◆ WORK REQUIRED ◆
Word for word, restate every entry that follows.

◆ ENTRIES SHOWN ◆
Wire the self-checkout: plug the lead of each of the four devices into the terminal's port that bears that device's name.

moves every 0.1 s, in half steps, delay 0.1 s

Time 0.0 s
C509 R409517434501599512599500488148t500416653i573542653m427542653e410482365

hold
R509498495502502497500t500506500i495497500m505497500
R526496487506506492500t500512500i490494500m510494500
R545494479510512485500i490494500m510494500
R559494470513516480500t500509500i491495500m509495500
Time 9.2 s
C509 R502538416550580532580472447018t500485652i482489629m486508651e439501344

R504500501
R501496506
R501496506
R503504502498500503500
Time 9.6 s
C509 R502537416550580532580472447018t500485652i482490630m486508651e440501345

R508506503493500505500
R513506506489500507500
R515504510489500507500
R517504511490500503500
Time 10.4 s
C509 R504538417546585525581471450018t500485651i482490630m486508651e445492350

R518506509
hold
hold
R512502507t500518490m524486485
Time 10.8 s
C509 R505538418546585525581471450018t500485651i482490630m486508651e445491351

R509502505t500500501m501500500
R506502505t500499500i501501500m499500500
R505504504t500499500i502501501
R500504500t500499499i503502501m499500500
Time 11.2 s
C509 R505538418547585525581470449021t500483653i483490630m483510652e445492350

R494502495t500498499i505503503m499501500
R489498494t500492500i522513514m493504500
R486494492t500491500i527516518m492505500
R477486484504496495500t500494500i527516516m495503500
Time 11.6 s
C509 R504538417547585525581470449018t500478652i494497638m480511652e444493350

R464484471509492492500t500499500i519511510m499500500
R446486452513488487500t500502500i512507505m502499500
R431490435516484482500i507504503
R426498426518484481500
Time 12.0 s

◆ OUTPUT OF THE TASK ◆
Wire the self-checkout: plug the lead of each of the four devices into the terminal's port that bears that device's name.

moves every 0.1 s, in half steps, delay 0.1 s

Time 0.0 s
C509 R409517434501599512599500488148t500416653i573542653m427542653e410482365

hold
R509498495502502497500t500506500i495497500m505497500
R526496487506506492500t500512500i490494500m510494500
R545494479510512485500i490494500m510494500
R559494470513516480500t500509500i491495500m509495500
Time 9.2 s
C509 R502538416550580532580472447018t500485652i482489629m486508651e439501344

R504500501
R501496506
R501496506
R503504502498500503500
Time 9.6 s
C509 R502537416550580532580472447018t500485652i482490630m486508651e440501345

R508506503493500505500
R513506506489500507500
R515504510489500507500
R517504511490500503500
Time 10.4 s
C509 R504538417546585525581471450018t500485651i482490630m486508651e445492350

R518506509
hold
hold
R512502507t500518490m524486485
Time 10.8 s
C509 R505538418546585525581471450018t500485651i482490630m486508651e445491351

R509502505t500500501m501500500
R506502505t500499500i501501500m499500500
R505504504t500499500i502501501
R500504500t500499499i503502501m499500500
Time 11.2 s
C509 R505538418547585525581470449021t500483653i483490630m483510652e445492350

R494502495t500498499i505503503m499501500
R489498494t500492500i522513514m493504500
R486494492t500491500i527516518m492505500
R477486484504496495500t500494500i527516516m495503500
Time 11.6 s
C509 R504538417547585525581470449018t500478652i494497638m480511652e444493350

R464484471509492492500t500499500i519511510m499500500
R446486452513488487500t500502500i512507505m502499500
R431490435516484482500i507504503
R426498426518484481500
Time 12.0 s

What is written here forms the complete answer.